И, выждав еще две-три секунды для ритуала, ну, когда все молчат, думая, запечатлевая в голове историческое мгновение, я махнул через подоконник… В саду было темно, как в сырой яме. Всходящая над Собачьей горой луна еще только угадывалась сквозь деревья. Не слышно было никаких голосов. Едва касаясь сырой после недавнего дождя тропинки, тихо прошел я под окнами старого общежития. Плечами раздвинул ветки колючей акации, осторожно, чтобы не повредить рук, ощупал доски забора. Ага, вот она, та самая, на одном гвозде. Та еще, с того времени… Осторожно вылез, оглядел глухой переулок. Никого не было. Можно не спеша надвинуть на глаза кепку, чтобы не сразу узнали, если вдруг попадется кто из болельщиков. Еще — небрежно засунуть руки в карманы.
К блокированным дверям общежития я подходил с противоположного направления.
— Стоять! — вышли мне навстречу два человека. Лиц было не видать: ветки деревьев заслоняли почти все небо, освещения никакого — лампочки кто-то предусмотрительно вывернул. В глубине двора слышался гул толпы. — Куда ты? Севоня мы заняты, севоня принять не можем, понял, да? А?.. А че стоишь, раз понял? А ну, давай… дыши в сторону!
Эти не были «властью» на Собачьей горе. Из тех, кто примазался. Я стоял, сунув руки в карманы. Не слушая урок. А слушая гул у дверей.
— Ну, чиво тебе? — поинтересовался и второй, приблизившись ко мне вплотную, чтобы вглядеться в лицо.
— Собачка? — кивнул я в сторону гудящей толпы.
— Ну, а чего тебе-то?
— Самого надо.
— Каплуна?
— Говорю, самого. Са-мо-го, понятно?
— Хэ, Каплуна ему не надо — подай этого… само… Да он же с тобой говорить…

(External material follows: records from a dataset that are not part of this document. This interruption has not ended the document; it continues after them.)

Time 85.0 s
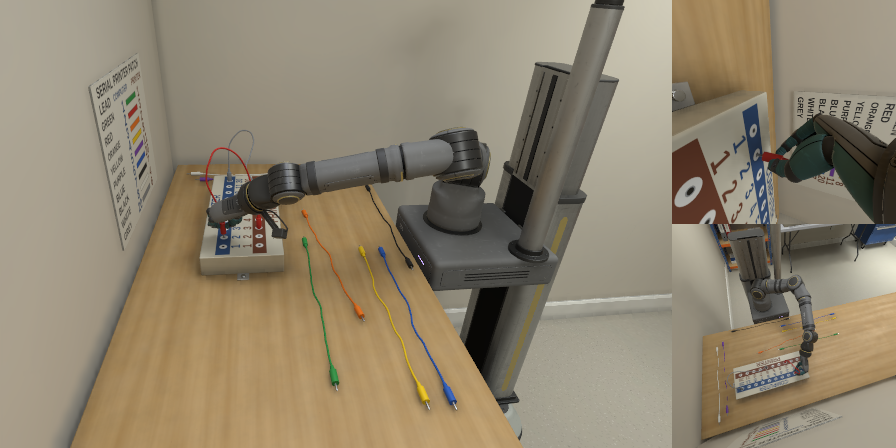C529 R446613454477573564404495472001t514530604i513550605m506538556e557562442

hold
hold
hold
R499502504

— Позови, говорю! — рявкнул я ему в лицо.
— Ну, ты. Полегче ты можешь? — он обернулся к своему напарнику: — Дуй. Вали! Скажи, есть, мол, тут одна Дуся.
Показались двое.
— А, это ты? Ну, чего ты? — Каплун вгляделся в мое лицо.
Я его давно знал, еще в те годы, когда он был пацаном, до того, как побывал он в не столь отдаленных местах.
— А это ты? — тем же манером поприветствовал и я его. — Но мне, Каплун, не тебя надо.
— Кого?
— Сам знаешь, кого.
— Да я же тут…
— Но ты мне не нужен!
— А ну, полегче это…
Я заметил: двое помощников Каплуна стали у меня за спиной. Дыханье, движенье… Краем глаза определил: медлить дольше нельзя.
Обернулся. Прочертив кривую, нанес удар. И отскочил в сторону.
И услышал, распознал клич наших, зашедших противнику с тыла, возможно, по моим следам.
— Шухер!
— Вассер!
— Нас окружили, братва! — суматошно завопила Собачка.